Rostlab / SeqVec

Modelling the Language of Life - Deep Learning Protein Sequences
http://embed.protein.properties
MIT License
116 stars 13 forks source link

Out of memory error for >50k sequences #10

Closed mortonjt closed 4 years ago

mortonjt commented 4 years ago

It seems that there are some memory issues when trying to process large dataset - below is an example of such an error.

 92%|█████████▏| 63995/69882 [27:32<08:01, 12.22it/s]/cm/local/apps/slurm/var/spool/job530579/slurm_script: line 26: 1295955 Killed                  seqvec -i $in_file -o $results_dir/embeddings.npz --protein True --id -1
slurmstepd: error: Detected 1 oom-kill event(s) in step 530579.batch cgroup.
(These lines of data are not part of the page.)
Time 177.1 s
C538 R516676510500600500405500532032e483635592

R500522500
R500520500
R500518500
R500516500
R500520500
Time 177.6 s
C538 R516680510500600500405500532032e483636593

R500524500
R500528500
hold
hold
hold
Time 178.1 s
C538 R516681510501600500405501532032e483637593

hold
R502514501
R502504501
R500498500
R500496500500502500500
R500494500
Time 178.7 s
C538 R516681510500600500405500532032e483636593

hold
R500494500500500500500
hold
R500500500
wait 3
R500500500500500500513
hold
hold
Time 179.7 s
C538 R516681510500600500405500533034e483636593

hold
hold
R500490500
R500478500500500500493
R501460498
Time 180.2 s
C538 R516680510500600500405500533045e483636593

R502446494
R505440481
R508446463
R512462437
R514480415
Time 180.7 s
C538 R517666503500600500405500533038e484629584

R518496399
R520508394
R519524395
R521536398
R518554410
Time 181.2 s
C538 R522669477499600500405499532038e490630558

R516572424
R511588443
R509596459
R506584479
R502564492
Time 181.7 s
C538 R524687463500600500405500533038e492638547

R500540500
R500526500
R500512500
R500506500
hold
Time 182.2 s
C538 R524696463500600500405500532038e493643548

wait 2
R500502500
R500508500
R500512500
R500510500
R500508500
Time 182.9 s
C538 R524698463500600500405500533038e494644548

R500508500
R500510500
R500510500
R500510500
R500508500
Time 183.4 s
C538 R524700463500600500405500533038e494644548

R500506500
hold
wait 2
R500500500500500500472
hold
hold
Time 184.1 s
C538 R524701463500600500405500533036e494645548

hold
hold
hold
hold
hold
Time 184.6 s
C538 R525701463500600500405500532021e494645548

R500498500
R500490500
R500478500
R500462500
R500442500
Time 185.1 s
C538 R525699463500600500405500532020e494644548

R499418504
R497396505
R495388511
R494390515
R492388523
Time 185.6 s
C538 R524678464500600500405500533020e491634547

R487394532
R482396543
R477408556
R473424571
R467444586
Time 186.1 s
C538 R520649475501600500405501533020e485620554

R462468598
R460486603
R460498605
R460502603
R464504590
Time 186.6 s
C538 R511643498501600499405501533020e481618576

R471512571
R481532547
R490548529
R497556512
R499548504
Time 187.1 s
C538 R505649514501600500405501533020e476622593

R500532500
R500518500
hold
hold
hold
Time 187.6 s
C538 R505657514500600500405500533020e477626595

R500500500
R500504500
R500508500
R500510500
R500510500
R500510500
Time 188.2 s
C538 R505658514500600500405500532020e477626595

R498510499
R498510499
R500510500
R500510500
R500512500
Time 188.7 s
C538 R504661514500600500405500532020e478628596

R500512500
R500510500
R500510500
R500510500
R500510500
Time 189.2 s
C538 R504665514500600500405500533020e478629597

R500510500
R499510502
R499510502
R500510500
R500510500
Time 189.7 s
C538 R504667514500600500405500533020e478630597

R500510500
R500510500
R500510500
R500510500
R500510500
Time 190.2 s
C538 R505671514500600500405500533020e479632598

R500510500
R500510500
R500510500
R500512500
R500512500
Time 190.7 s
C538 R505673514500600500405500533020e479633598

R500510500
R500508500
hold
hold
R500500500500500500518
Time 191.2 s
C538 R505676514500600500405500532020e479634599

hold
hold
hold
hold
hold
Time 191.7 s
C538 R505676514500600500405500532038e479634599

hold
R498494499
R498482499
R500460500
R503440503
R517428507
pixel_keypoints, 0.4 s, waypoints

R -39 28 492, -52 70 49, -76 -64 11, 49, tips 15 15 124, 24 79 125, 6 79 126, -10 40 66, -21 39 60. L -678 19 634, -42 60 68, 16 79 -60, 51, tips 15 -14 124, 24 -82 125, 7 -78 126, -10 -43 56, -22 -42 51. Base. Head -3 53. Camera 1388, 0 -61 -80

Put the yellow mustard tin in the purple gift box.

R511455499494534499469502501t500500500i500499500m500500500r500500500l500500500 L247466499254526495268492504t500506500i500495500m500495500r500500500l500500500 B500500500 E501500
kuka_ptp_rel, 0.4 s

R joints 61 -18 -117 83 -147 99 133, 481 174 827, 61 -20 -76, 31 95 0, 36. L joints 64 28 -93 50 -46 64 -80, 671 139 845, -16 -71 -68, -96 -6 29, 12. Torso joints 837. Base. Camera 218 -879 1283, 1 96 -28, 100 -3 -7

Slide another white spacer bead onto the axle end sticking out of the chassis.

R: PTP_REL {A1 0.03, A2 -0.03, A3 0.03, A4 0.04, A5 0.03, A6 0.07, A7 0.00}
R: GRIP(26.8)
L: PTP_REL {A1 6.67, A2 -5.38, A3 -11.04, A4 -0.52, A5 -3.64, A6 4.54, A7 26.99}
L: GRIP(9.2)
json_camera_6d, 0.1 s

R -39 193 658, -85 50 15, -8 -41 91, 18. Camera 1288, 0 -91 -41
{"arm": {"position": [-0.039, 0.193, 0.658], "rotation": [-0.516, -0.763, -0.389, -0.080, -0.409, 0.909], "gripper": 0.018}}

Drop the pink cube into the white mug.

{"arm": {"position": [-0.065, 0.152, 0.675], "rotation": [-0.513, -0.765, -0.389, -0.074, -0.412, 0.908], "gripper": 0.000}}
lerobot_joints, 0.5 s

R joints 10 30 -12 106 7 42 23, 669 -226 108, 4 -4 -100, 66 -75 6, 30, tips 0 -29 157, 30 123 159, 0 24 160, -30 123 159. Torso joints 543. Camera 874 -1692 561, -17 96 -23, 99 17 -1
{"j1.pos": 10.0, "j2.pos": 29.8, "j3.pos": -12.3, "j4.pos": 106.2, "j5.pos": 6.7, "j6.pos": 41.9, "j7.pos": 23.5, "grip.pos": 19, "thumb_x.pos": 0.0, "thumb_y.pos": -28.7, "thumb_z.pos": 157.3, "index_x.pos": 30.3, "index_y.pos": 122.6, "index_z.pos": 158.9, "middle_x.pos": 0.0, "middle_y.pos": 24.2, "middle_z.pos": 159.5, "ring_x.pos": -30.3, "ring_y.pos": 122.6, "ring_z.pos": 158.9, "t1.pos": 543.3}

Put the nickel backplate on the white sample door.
Some of your processes may have been killed by the cgroup out-of-memory handler.

Adjusting the batch size appears to make it worse (--batch-size=10 makes this fail at 40%). Splitting up the files into 10k chunks helps, but doesn't quite resolve this (the error above was generated doing that).

sacdallago commented 4 years ago

This issue is two fold:

  1. There might be too many sequences in the FASTA file and the node on which this is being computed runs out of main RAM (not GPU RAM). Solution: chop up FASTA file in smaller chunks
  2. There might be sequences in your FASTA file which are too long to be processed in GPU memory. For these, falling back to CPU might be a solution with the inherit limitation that it will be much slower (it can take up to days for single (very long) sequences). Alternatively, you can chop up long sequences into smaller parts, but this might introduce other unwanted effects.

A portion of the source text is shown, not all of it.